We must ask what we’re trying to achieve before we can figure out the best way to achieve it. Unless we know why we are doing this thing we can’t possibly figure out how best to do it.
It seems like an obvious thing to say, but let me say it anyway. What you are aiming to do will necessarily affect how you do it. That is to say, what you do is necessarily driven by what you are aiming to do. What you do should be driven by why you are doing it.
The problem we often have in our churches is that we get this backwards. Often, what we are doing is not driven in any way by why we might be doing it. In fact, why we are doing it is often little more than because it is what we do.
So, it is not uncommon to go into churches and find them doing all sorts of things. Sometimes some pretty peculiar things. When we ask why we are doing them and what are we trying to achieve by them, nobody is entirely sure. We are doing it because it is what has always been done. We may be doing it because someone once thought it was a good idea but the reasoning behind the idea have been lost in the mists of time. We are doing it because there was a good reason at the time we instituted it but that reason no longer exists but we kind of carried on doing it anyway.

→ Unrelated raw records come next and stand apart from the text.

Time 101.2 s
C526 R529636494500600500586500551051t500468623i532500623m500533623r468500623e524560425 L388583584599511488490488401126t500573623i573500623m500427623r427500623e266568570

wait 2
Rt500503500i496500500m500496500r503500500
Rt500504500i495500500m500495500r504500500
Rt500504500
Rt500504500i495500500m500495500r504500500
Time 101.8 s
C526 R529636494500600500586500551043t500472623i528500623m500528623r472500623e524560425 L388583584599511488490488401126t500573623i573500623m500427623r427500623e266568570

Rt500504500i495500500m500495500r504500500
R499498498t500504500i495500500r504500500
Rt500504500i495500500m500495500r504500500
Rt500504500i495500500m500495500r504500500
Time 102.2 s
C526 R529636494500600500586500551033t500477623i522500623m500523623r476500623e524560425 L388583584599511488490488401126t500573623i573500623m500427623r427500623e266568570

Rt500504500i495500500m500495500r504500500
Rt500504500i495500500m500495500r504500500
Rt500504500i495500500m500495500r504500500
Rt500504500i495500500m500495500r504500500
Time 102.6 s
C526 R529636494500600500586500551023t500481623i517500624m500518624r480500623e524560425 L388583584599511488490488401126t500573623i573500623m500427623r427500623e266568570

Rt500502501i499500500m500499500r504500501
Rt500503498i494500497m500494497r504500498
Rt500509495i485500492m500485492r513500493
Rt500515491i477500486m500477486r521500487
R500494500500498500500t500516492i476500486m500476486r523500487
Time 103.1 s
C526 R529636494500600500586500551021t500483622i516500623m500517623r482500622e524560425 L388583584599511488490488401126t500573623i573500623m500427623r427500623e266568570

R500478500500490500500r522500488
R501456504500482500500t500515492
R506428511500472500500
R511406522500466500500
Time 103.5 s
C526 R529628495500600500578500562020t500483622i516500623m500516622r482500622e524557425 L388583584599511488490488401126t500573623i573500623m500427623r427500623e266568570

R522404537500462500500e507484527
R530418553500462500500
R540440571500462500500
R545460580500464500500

Interestingly, some of these same sorts of impulses come up when somebody deigns to stop something that has always been done – or that has at least been done for ages – from being done anymore. It doesn’t matter what the thing is, or whether anybody has any reason for why it is still being done, we have always done this is the view that often prevails. I don’t have to justify the existence of the bizarre or irrelevant thing, you have to justify why you are determined to no longer do it. Apparently, I cannot fathom what its purpose is and you are doing very little to help me out with that does not compute.
Which brings me back to my original point. Why we are doing something ought to drive what we actually do. We ought to have a reason why we are doing everything that we do in church. If we aren’t entirely sure of the reason, it may be a prime candidate for something we are no longer going to do.
In order to have conversations that are helpful about this, we need to return to first principles. The ultimate reason for us to do anything as a church is because Jesus tells us that is what he wants his church to do. So, if Jesus says it, we ought to do (or not do) it. So, we have to think about what Jesus says his church exists to do. Why are we there and what does he want us to be doing? If we can’t answer that question first, we have no business moving onto thinking about how we might go about doing any of the things he wants us to do.